第3話 【共犯関係】共犯が「深まる」条件――なぜある本では刺さり、ある本では刺さらないのか
では、これらの共犯関係はどのように深まるのか。いくつかの条件を考えてみる。
条件①「信頼」――書き手への信頼感
まず、書き手への信頼が必要。「この書き手は、私をがっかりさせない」という確信。それは、これまでの読書体験の積み重ねから生まれることもあれば、冒頭の数行で感じる「言葉の手触り」から生まれることもある。
もしこの信頼がなければ、読み手は「余白」を「説明不足」と感じる。創造する共犯は成立せず、物語はただの「わかりにくいもの」になる。
条件②「覚悟」――読み手自身の姿勢
次に、読み手自身の覚悟が必要。「騙される」ことを受け入れる覚悟。「わからない」ことを受け入れる覚悟。答えを出さなくてもいいという覚悟。

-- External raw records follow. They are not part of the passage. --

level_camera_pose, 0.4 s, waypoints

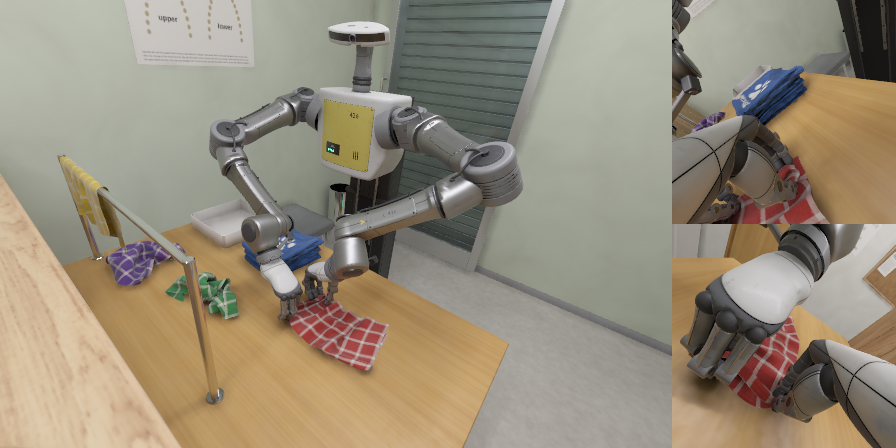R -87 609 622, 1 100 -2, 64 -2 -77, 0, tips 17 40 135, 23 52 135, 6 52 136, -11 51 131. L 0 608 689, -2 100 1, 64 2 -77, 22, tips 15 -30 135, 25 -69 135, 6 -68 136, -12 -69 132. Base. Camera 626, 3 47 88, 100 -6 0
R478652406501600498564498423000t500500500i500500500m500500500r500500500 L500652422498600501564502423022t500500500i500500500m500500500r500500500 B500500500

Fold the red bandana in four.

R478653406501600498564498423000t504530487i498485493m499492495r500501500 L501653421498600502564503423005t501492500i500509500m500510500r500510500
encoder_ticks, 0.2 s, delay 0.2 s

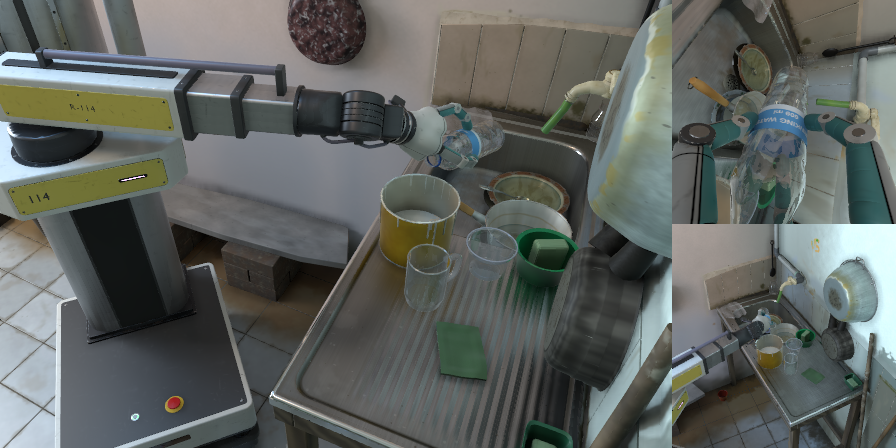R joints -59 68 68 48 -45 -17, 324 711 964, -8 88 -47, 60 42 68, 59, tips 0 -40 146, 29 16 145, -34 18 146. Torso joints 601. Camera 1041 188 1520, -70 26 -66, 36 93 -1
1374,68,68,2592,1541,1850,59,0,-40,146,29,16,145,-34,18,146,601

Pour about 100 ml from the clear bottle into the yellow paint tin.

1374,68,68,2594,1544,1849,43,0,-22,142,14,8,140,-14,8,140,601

この覚悟がなければ、読み手は「答えを早く教えてくれ」と焦る。対話する共犯は成立せず、物語はただの「もどかしいもの」になる。
条件③「タイミング」――自分の現在地
そして、最も見落とされがちなのが「タイミング」。同じ作品でも、読むタイミングによって共犯の深さは変わる。疲れているときは、観測する共犯で十分かもしれない。でも、心に余裕があるときは、対話する共犯や創造する共犯を求める。その「現在地」によって、読み手が求めている共犯のタイプは変わる。
だから、もしある作品で「共犯できなかった」と感じても、それは作品のせいではない。ただ、タイミングが合わなかっただけかもしれない。時間を置いて、もう一度開いてみる。そのとき、共犯が深まるかもしれない。